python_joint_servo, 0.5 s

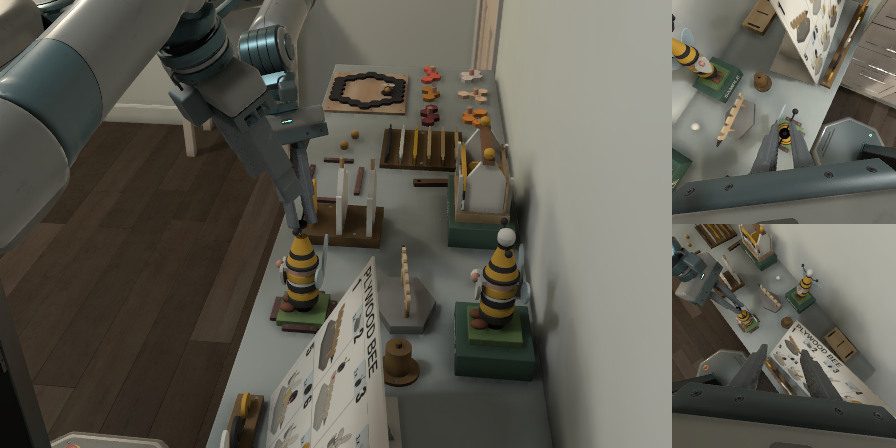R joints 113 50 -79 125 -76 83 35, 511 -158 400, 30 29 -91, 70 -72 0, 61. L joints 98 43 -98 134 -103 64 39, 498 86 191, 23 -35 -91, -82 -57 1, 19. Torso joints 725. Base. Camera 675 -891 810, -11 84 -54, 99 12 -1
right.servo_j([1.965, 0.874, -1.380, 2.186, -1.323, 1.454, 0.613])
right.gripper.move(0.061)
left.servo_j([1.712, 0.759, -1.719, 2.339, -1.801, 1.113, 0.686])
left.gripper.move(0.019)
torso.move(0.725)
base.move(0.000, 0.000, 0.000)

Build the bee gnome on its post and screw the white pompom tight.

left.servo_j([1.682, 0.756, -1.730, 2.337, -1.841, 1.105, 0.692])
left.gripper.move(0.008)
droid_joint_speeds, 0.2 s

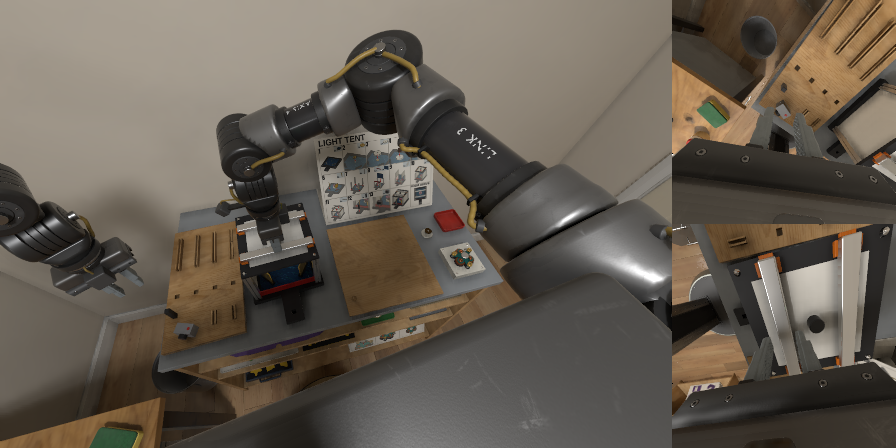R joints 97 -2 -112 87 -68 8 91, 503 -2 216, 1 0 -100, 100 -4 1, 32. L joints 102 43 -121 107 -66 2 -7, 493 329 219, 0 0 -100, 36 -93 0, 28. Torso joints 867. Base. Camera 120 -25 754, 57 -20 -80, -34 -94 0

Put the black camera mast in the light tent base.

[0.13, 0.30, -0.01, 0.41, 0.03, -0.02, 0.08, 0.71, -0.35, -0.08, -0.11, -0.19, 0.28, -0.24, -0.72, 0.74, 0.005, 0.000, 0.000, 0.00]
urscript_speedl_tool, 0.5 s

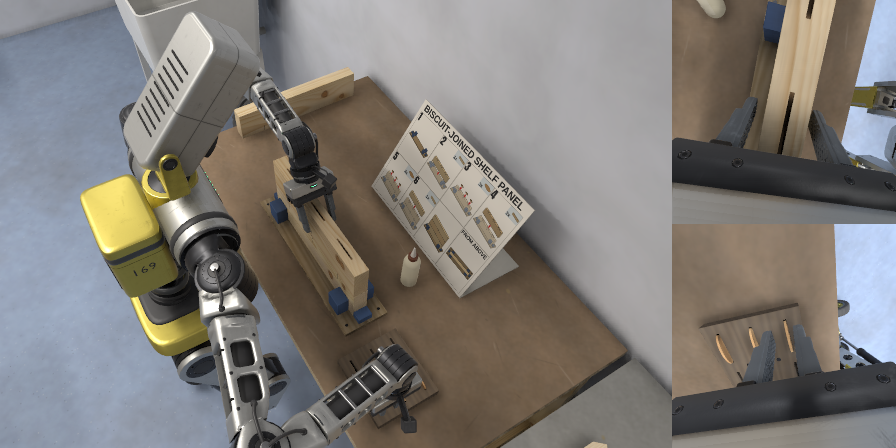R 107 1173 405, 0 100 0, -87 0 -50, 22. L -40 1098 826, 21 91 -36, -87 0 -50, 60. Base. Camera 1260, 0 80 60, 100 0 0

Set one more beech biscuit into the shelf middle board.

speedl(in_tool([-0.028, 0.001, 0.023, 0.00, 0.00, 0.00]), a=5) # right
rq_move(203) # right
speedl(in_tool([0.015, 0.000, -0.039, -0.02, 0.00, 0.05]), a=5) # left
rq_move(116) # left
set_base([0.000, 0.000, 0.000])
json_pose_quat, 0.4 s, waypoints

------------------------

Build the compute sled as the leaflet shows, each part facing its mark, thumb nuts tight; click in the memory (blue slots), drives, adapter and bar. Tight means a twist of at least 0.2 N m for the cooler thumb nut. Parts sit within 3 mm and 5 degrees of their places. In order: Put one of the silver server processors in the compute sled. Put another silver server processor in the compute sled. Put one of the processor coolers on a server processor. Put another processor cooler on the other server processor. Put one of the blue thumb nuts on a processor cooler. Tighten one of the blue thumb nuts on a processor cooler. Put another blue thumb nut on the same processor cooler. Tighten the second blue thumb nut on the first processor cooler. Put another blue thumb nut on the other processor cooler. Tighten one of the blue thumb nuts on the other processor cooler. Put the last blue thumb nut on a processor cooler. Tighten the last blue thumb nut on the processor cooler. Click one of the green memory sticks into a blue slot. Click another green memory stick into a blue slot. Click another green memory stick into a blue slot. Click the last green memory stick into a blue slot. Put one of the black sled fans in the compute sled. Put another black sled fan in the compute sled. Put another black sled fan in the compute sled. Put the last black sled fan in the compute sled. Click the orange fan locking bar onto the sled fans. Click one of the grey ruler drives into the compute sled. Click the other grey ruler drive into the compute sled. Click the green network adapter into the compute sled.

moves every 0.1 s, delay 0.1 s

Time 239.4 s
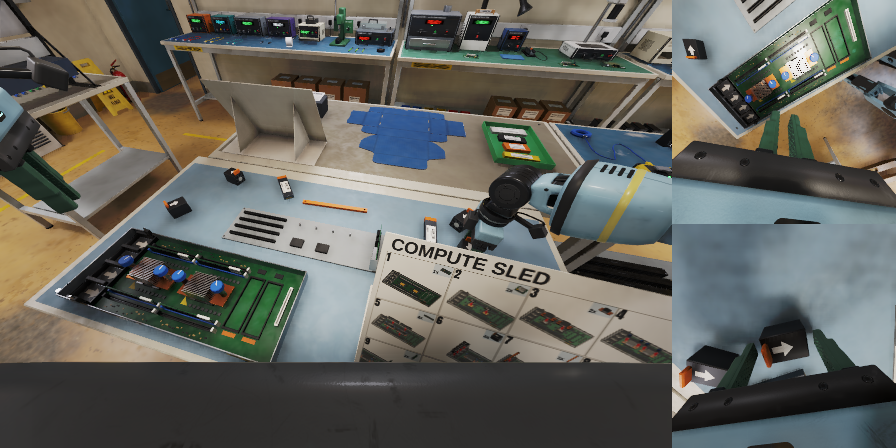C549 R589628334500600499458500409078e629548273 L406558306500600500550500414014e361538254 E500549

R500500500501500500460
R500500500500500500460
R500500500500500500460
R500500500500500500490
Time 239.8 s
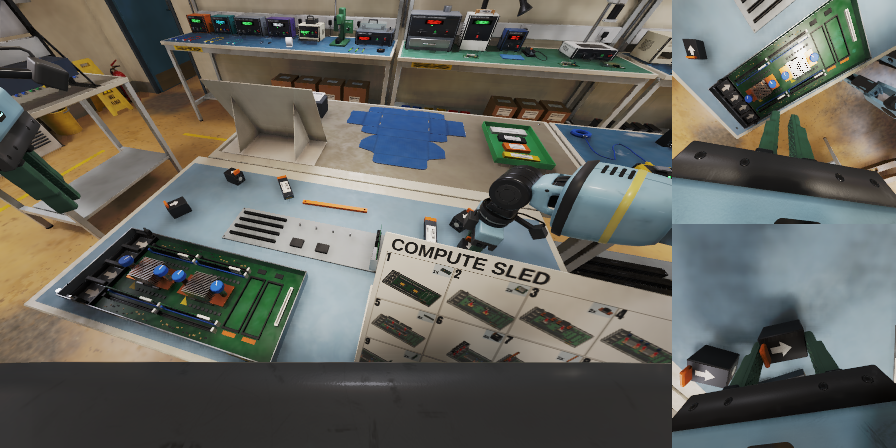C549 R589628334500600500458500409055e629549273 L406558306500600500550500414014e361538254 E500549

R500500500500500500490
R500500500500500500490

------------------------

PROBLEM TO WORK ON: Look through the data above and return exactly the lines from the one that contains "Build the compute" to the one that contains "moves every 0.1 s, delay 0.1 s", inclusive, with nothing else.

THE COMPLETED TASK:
Build the compute sled as the leaflet shows, each part facing its mark, thumb nuts tight; click in the memory (blue slots), drives, adapter and bar. Tight means a twist of at least 0.2 N m for the cooler thumb nut. Parts sit within 3 mm and 5 degrees of their places. In order: Put one of the silver server processors in the compute sled. Put another silver server processor in the compute sled. Put one of the processor coolers on a server processor. Put another processor cooler on the other server processor. Put one of the blue thumb nuts on a processor cooler. Tighten one of the blue thumb nuts on a processor cooler. Put another blue thumb nut on the same processor cooler. Tighten the second blue thumb nut on the first processor cooler. Put another blue thumb nut on the other processor cooler. Tighten one of the blue thumb nuts on the other processor cooler. Put the last blue thumb nut on a processor cooler. Tighten the last blue thumb nut on the processor cooler. Click one of the green memory sticks into a blue slot. Click another green memory stick into a blue slot. Click another green memory stick into a blue slot. Click the last green memory stick into a blue slot. Put one of the black sled fans in the compute sled. Put another black sled fan in the compute sled. Put another black sled fan in the compute sled. Put the last black sled fan in the compute sled. Click the orange fan locking bar onto the sled fans. Click one of the grey ruler drives into the compute sled. Click the other grey ruler drive into the compute sled. Click the green network adapter into the compute sled.

moves every 0.1 s, delay 0.1 s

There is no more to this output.